Consumption: Grafana

For data visualization and dashboarding, we chose Grafana due to its robust support for diverse data sources, extensive community, and powerful dashboard capabilities. Grafana allows us to create custom dashboards to monitor various aspects of our system, including application activity, traffic, and performance metrics.

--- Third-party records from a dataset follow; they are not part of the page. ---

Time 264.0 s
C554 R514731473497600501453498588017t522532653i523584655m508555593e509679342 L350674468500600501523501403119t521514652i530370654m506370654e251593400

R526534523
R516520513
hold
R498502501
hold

Consumption: Considered alternatives

Kibana:
Advantages: Excellent for visualizing data stored in Elasticsearch, powerful search and analytics capabilities.
Disadvantages: Primarily tied to the Elasticsearch ecosystem, less flexibility with other data sources.
Azure Log Analytics:
Advantages: Native integration with Azure services, comprehensive monitoring capabilities.
Disadvantages: Vendor lock-in, limited support for non-Azure data sources.
DataDog:
Advantages: Comprehensive monitoring and observability platform, strong integrations.
Disadvantages: Proprietary, can be expensive, less flexibility for open-source integrations.
Prometheus UI:
Advantages: Native support for Prometheus metrics, simple to use.
Disadvantages: Limited visualization capabilities compared to Grafana, primarily focused on metrics.

Conclusion

Implementing OpenTelemetry for data collection, Grafana Alloy for data processing, and Grafana for visualization provides a fully open-source, vendor-neutral observability stack. This approach enhances our ability to monitor and troubleshoot our applications and services effectively. The chosen solutions offer scalability, flexibility, and robust community support, ensuring we can meet our current and future observability needs. Furthermore, OpenTelemetry is a widely adopted standard in the market, empowering our developers to work with industry norms. Since we are in the early development stages of our prototypes, this is a perfect opportunity to provide instrumentation by design and ensure visibility over performance from the outset. This proactive approach will help us optimize our applications' performance and reliability in the early stages of development.